A este punto llegábamos, cuando entró D. Mauro con dos amigos. Dióle Juan de Dios la carta de que antes me había hablado con tanto misterio, y cuando la hubo leído lanzó grandes exclamaciones de coraje, que á todos los presentes nos infundieron miedo. Al instante hizo salir á Juan de Dios con una comisión apremiante, y yo me retiré. Aunque el maniático no había querido entregar la llave, comprendí que no debía retroceder en mi empresa, y resuelto á todo, pensé en descerrajar la puerta de la prisión de Inés. Favorecía este proyecto la circunstancia de estar Requejo en coloquio muy acalorado con sus dos amigos, y además ignorante de la ausencia de su hermana.

Pedí auxilio á Dios mentalmente, y después de advertir á Inés para que estuviese preparada y me ayudase por dentro, cogí un pequeño barrote de hierro en figura de escoplo, que había en la sala de los empeños, y comencé la delicada obra. El miedo de hacer ruido me obligaba á emplear poca fuerza, y la cerradura no cedía. Canté en alta voz para ahogar todo rumor, y al fin, ayudado por Inés, que empujaba desde dentro, logré desquiciar una de las hojas, que tuvimos buen cuidado de sostener para que no viniese al suelo.

—¡Estás libre, Inés, vámonos! ¡Huyamos sin tardanza!—exclamé con locura—. Si nos detenemos un instante, estamos perdidos.

Nos dirigimos á la puerta que conducía á la escalera exterior. Abrila yo, y salimos. Ya oscurecía. Un hombre bajaba de los pisos superiores y se juntó á nosotros en la meseta. Advertí que nos miraba con sorpresa; observéle yo á mi vez, y no puede menos de temblar reconociendo al licenciado Lobo, el cual, extendiendo sus brazos como para detenernos, preguntó:

—¿Adónde van ustedes?

—¿Y á usted qué le importa?—dije con rabia, viendo delante de mí obstáculo tan terrible.
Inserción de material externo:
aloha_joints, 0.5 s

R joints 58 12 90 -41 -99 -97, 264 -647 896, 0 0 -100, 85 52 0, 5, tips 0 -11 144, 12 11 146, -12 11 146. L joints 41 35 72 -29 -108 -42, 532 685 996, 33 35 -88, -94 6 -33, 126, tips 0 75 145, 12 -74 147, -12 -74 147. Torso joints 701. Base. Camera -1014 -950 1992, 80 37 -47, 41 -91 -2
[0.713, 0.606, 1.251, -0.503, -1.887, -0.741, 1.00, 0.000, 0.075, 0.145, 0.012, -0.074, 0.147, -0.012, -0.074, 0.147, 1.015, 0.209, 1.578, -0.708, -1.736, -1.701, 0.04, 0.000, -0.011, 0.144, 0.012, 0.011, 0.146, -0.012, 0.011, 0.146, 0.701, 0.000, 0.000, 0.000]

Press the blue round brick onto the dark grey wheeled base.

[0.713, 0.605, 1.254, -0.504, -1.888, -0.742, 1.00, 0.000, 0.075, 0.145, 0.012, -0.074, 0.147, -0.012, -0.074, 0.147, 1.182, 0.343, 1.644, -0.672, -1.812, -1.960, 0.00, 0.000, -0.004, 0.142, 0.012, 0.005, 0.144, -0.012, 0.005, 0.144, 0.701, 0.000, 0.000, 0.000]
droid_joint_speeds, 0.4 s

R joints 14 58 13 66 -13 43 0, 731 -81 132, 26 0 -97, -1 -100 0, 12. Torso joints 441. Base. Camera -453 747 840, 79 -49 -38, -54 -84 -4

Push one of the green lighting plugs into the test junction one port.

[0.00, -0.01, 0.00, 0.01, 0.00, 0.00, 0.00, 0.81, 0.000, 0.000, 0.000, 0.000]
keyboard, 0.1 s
Después, considerando que contra semejante cernícalo más convenía la astucia que la fuerza, añadí:

—Doña Restituta nos ha mandado salir en busca suya. Ha ido en casa de una amiga...

—Tú eres un pícaro redomado—me contestó—. ¿Adónde vas con esa muchacha? Tunantes, ¡os fugáis de esta santa casa! Ya os arreglaré yo. Adentro pronto, si no queréis ir conmigo á la cárcel de Villa.

Mi desesperación no tuvo límites, y ahora celebro no haber tenido en aquel momento un puñal en mi mano, porque de seguro le hubiera partido el corazón al leguleyo trapisondista.

—¡Ah!, pícaro ladrón, ya te conozco, ya sé quién eres—continuó—. Esta noche precisamente pensaba venir á ajustarte las cuentas... No te había conocido, bribonzuelo; pero ya sé qué clase de pájaro eres... Ya tenía ganas de cogerte entre mis uñas.

Y efectivamente, me tenía tan cogido, que no sé cómo no me desolló el brazo.

Inés lloraba. Lobo la asió también por un brazo, y empujándonos hacia dentro, nos dijo:

—¡Qué á tiempo llegué, pimpollitos míos!

Hice un esfuerzo desesperado para desprenderme de sus garras, y me desprendí. Él entonces alzó el grito, exclamando:

—¡Que se me escapa ese tuno..., ladrones..., acudan acá!

Subió precipitadamente D. Mauro, reunióse en el portal alguna gente, y acertando á llegar Restituta, poco después me encontraba entre ambos Requejos como Cristo entre los dos ladrones. Inés, desmayada, era sostenida por el escribano.